Prima però devo chiarirmi le idee su cosa voglio veramente aldilà di far la madre. Se una volta la parola bambini mi faceva tossire, ora mi fa tossire la parola lavoro. Ora il lavoro ce l'avrei pure, ma sono talmente rapita da questa nuova vita che faccio fatica ad immaginarmi seduta ore ed ore ad una scrivania davanti a database di numeri. Ora mi sembra artificio tutto ciò che non è legato ai bisogni vitali. Questa nuova vita mi ha fatto riflettere su molte cose. Questa nuova vita ha momentaneamente cancellato concetti come efficienza, scadenze, orari, ma ne ha introdotto uno fondamentale: l'urgenza.

Per lei un istante è diverso da un altro. Per lei esiste solo ora e non dopo. Per lei ogni cosa è una scoperta. E per cercare di capire i suoi bisogni, occorre mettersi nei suoi panni. E forse ci sono riuscita. E ora il resto mi sembra quasi vano.

Tornando al tema lavoro, mi chiedo che senso ha lavorare se poi devo pagare qualcuno per accudire mia figlia. Certo, guadagnando di più del costo del nido il senso potrebbe essere economico. Ma se la mettiamo da questo punto di vista allora non far figli è ancora più conveniente. Certamente, non bisogna credere che servano quei soldi in più così per comprarle più giocattoli, più vestiti firmati e più altre menate. Un bambino preferisce il tempo dei genitori a qualsiasi altra fesseria. Però c'è un'altra questione: se una decide di non tornare a lavoro per stare tutto il tempo che reputa necessario con i bimbi allora è malvista. Non solo nel mondo del lavoro, ma anche dai parenti, suoceri e talvolta persino anche dal compagno o marito che ti accusano quasi di “stalinismo materno” o di non aver più ambizioni personali. Ma come sempre mi prenderò la responsabilità per ciò che sceglierò e forse avrò un motivo in più per emigrare.

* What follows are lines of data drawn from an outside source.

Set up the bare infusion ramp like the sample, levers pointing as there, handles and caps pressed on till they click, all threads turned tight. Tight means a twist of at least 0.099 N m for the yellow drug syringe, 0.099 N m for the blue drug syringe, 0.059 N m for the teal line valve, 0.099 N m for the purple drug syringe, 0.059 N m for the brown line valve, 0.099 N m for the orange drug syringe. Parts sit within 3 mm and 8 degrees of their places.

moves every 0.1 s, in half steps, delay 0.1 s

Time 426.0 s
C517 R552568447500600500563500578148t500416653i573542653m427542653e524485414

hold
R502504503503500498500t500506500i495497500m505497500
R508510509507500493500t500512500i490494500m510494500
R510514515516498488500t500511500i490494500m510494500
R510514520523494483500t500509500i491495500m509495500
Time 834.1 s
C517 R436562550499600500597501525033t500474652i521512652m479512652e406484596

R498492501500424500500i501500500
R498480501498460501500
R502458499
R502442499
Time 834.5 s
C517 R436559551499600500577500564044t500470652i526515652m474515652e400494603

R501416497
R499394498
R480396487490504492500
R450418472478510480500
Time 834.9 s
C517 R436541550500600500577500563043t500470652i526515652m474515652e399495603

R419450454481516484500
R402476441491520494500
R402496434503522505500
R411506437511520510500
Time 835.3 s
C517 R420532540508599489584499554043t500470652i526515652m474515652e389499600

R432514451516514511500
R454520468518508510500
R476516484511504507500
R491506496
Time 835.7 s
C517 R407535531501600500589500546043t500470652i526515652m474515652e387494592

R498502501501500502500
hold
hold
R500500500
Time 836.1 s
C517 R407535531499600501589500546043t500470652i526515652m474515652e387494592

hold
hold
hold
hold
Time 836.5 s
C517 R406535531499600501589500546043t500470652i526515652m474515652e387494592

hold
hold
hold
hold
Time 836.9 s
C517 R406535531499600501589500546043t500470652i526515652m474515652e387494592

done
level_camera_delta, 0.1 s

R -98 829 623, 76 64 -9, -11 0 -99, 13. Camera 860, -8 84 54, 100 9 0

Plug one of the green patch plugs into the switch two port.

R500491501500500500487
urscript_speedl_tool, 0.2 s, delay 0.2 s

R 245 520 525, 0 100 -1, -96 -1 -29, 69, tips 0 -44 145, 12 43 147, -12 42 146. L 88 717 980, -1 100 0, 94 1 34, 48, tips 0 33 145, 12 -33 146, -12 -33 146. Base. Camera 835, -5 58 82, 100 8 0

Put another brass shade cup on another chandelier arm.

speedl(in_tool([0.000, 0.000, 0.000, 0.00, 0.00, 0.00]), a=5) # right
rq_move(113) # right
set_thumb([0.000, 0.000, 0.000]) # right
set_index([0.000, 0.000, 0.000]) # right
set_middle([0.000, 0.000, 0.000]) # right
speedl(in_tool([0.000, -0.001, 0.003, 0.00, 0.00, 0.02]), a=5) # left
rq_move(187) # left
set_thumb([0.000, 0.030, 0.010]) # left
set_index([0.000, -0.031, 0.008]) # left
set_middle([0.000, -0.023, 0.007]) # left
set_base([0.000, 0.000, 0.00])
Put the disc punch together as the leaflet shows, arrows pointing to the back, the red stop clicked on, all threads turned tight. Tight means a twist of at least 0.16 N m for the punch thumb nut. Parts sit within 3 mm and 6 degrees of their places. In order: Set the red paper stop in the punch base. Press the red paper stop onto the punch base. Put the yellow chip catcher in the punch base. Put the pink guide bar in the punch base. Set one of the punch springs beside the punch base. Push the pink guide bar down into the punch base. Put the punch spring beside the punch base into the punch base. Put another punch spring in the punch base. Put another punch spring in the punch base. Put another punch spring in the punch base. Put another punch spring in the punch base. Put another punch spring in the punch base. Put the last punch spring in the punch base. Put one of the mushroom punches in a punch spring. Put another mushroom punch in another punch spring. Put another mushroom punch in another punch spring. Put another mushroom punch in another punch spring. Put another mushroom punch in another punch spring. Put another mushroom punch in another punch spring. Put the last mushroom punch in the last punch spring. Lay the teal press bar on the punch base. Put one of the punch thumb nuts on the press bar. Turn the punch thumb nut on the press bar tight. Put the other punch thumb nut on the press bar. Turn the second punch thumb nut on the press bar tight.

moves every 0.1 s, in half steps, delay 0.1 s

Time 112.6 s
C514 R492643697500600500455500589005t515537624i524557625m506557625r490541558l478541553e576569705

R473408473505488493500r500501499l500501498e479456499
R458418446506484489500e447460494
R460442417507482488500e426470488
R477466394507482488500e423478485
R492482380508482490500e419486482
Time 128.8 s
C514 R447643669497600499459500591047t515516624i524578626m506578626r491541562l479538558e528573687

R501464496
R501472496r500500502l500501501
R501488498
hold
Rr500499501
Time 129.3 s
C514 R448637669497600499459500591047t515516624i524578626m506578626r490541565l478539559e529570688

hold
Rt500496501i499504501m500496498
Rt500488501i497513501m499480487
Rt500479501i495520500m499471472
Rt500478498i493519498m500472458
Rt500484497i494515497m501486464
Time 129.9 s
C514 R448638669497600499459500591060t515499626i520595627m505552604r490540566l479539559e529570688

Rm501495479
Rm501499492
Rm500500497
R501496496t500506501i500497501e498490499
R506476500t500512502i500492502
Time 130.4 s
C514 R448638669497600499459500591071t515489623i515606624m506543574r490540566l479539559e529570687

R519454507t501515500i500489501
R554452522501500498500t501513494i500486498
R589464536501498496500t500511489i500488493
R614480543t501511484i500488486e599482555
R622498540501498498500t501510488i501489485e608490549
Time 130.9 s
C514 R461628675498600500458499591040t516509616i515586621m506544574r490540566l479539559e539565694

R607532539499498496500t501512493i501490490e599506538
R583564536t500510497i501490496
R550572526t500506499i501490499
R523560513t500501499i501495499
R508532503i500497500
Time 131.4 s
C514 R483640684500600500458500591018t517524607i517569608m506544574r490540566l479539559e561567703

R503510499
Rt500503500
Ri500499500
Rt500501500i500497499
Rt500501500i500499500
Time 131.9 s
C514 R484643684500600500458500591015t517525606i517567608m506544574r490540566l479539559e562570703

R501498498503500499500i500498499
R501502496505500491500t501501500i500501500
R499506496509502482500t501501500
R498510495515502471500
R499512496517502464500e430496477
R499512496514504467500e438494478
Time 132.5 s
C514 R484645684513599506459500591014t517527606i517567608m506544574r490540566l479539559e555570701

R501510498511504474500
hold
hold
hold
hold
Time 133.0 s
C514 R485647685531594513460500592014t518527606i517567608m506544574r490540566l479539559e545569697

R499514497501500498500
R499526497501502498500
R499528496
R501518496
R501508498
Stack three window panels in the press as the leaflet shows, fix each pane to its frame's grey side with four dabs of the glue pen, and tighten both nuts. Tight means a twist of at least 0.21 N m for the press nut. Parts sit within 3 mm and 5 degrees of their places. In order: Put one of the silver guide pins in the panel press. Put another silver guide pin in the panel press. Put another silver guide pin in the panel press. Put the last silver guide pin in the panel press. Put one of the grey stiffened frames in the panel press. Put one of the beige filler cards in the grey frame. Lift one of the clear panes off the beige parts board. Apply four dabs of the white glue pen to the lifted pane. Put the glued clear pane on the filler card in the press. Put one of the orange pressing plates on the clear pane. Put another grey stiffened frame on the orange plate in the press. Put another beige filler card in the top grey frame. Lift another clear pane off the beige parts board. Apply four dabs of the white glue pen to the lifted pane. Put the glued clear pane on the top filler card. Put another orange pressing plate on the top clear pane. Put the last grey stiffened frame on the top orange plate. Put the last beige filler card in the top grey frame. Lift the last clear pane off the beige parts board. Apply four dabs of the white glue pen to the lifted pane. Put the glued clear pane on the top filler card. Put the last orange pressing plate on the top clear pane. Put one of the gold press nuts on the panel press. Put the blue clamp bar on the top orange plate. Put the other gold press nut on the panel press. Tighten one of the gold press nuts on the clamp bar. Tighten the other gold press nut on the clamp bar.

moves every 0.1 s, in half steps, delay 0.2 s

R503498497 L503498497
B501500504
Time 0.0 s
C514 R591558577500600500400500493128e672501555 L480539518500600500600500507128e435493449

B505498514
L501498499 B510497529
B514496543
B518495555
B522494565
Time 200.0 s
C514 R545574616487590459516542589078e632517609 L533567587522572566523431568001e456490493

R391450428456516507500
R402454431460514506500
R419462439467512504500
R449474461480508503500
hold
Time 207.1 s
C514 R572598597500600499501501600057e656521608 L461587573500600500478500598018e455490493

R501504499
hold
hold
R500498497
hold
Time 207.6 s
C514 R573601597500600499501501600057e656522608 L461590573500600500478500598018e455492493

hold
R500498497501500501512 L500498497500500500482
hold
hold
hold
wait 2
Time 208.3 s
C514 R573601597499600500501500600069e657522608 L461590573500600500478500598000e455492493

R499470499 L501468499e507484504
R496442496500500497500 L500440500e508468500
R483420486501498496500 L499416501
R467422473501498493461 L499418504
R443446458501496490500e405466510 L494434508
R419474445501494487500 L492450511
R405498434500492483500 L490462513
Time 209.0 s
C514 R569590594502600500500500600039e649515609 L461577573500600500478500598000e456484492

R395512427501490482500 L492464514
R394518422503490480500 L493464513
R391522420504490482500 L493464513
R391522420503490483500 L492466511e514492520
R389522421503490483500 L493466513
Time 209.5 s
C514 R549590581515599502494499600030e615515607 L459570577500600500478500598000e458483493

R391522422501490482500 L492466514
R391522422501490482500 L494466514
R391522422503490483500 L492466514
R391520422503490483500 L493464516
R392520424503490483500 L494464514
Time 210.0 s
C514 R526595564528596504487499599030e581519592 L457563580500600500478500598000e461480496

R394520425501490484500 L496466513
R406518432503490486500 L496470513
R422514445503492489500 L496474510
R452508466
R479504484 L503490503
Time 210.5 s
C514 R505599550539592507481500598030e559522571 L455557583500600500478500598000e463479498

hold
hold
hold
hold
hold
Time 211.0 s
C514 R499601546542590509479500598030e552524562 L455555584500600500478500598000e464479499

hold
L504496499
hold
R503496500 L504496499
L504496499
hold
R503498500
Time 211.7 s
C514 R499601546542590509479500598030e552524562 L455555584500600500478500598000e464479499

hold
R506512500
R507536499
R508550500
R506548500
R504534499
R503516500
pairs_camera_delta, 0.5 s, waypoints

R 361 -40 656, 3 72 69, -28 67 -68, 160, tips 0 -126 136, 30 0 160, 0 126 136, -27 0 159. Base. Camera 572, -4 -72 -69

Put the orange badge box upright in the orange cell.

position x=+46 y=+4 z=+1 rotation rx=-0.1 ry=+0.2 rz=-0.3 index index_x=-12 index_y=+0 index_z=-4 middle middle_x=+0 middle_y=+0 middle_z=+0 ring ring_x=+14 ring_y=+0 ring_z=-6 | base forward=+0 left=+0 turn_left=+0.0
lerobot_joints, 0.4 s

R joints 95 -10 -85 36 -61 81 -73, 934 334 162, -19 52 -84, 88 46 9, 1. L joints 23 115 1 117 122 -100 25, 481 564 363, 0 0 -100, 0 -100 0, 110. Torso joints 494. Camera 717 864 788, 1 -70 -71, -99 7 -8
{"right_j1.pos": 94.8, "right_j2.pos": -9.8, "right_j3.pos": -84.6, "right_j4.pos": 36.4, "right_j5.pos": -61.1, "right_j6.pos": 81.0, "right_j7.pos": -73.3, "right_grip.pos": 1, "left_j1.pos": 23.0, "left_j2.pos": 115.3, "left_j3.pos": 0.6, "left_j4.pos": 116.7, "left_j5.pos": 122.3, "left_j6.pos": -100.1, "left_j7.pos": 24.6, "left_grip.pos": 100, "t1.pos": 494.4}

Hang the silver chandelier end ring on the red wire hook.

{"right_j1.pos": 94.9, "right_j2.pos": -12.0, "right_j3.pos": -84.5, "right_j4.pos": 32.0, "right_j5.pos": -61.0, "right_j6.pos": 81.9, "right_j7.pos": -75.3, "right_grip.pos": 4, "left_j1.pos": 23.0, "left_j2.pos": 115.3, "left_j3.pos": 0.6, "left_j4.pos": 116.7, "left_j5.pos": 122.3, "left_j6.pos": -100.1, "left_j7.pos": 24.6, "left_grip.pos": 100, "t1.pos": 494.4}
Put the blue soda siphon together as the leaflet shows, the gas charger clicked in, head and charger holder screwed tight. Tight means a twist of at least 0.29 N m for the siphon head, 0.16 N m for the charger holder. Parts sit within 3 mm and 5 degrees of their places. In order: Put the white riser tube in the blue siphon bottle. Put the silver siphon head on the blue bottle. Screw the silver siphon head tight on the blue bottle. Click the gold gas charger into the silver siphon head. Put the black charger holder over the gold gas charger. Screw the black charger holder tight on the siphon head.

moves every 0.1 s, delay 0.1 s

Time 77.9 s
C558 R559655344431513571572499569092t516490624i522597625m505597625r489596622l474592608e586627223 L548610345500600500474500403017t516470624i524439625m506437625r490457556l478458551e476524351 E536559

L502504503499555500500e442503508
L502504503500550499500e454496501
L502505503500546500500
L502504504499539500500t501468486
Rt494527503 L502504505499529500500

Inoltre penso di non aver maggiori obblighi verso la società solo per il fatto di esser madre. L'unico obbligo che ho è verso questa nuova vita per fare in modo che cresca e viva bene, anche se questo purtroppo comporterà alcuni compromessi tra me e la società.

Ora non voglio introdurre troppi concetti. Nei post seguenti, che scriverò appena possibile, parlerò dei preparativi per la Danimarca, poi della fantastica scoperta, delle complicazioni, della lunga degenza in ospedale fino ad arrivare dove sono ora. Come già fatto in precedenza, sento l'esigenza di liberarmi di tante idee, paure condividendole con chi mi legge. Ci vorrà tempo, ma mi impegno a farlo.